- Born: May 31, 1947 (age 79) Philadelphia, Pennsylvania, U.S.
- Education: Penn State University
- Occupation: meteorologist

= Elliot Abrams (meteorologist) =

American meteorologist

Elliot Abrams (born May 31, 1947) is a meteorologist and native of Philadelphia, Pennsylvania. Abrams has been an employee of AccuWeather since 1967 and is a graduate of the Pennsylvania State University with both a bachelor's (in 1969) and a master's (in 1971) degree in meteorology; he was also a member of the Pi Lambda Phi fraternity. He is a charter member of the Chi Epsilon Pi (national meteorology honor society).

== Career ==
Elliot Abrams, AccuWeather Chief Forecaster and Senior Vice President, is one of only a few living persons who has earned both the title of Certified Consulting Meteorologist and the AMS Seals of Approval for both radio and television from the American Meteorological Society. He is a member of the AMS Board of Certified Consulting Meteorologists (term until 2008), a Fellow of the AMS, and winner of the 1993 AMS award for Outstanding Service by a Broadcasting Meteorologist.
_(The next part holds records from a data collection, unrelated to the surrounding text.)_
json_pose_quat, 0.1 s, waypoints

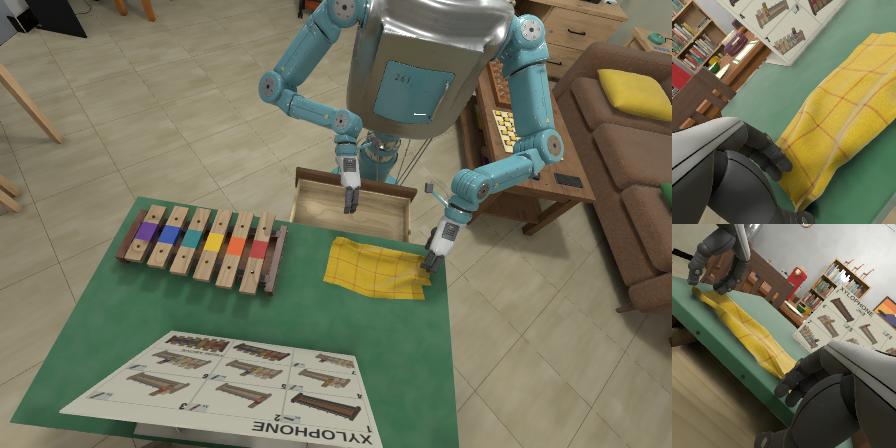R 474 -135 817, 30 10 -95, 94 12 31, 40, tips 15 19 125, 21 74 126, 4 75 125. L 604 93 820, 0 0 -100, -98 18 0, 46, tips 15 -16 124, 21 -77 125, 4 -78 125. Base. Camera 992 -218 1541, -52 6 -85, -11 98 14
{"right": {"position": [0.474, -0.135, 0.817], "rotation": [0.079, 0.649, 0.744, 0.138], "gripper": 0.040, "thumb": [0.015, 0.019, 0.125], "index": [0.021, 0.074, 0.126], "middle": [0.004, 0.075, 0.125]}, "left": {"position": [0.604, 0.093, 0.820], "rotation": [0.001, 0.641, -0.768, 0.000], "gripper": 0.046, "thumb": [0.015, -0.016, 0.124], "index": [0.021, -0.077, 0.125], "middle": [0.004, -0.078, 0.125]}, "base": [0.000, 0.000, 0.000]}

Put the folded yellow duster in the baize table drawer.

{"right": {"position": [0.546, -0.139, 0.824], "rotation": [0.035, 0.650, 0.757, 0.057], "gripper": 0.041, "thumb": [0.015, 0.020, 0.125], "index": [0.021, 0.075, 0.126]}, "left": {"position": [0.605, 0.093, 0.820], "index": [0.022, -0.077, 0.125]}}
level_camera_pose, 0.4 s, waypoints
In 1996, the National Weather Association named Abrams "Broadcaster of the Year". In 1994, he won the AMS Charles L. Mitchell Award for "outstanding and unique dissemination of weather forecasts to the nation's public by radio and television." On November 20, 2009, Abrams was inducted into the Broadcast Pioneers of Philadelphia's Hall of Fame.
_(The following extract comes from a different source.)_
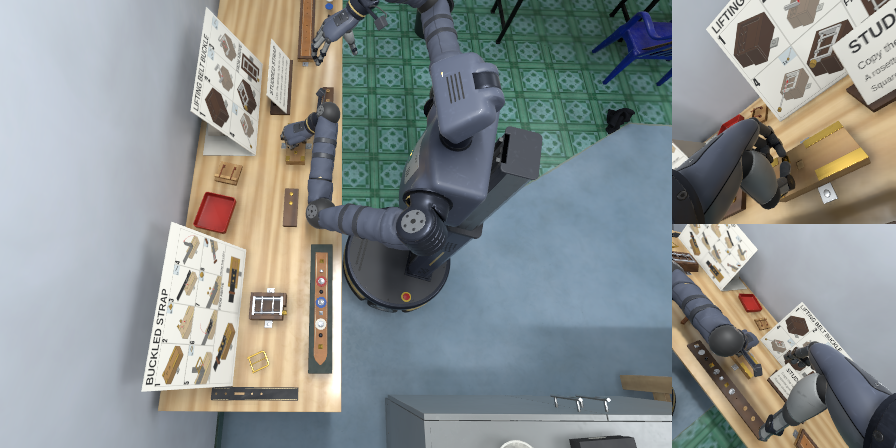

Abrams is co-inventor of the AccuWeather exclusive RealFeel Temperature, which some have criticized for not having any scientific basis. He is a co-author of Meteorology, published by McGraw-Hill as a college text, and Explorations in Meteorology. In late 2010, he wrote the foreword to eXtreme New England Weather written by Josh Judge, a book that profiles events surrounding the various significant storms to have hit New England since the late 1800s.

His regular forecasts and analysis can be heard on many radio stations throughout the United States. On AccuWeather's website, he is billed as "America's Wittiest Weatherman" because of his often humorous radio forecasts, particularly known for high levels of doggerel and puns. On March 1, 2019, Abrams retired from full-time duties at AccuWeather but continues to work for the company on a part-time basis and serves on the American Meteorological Society board.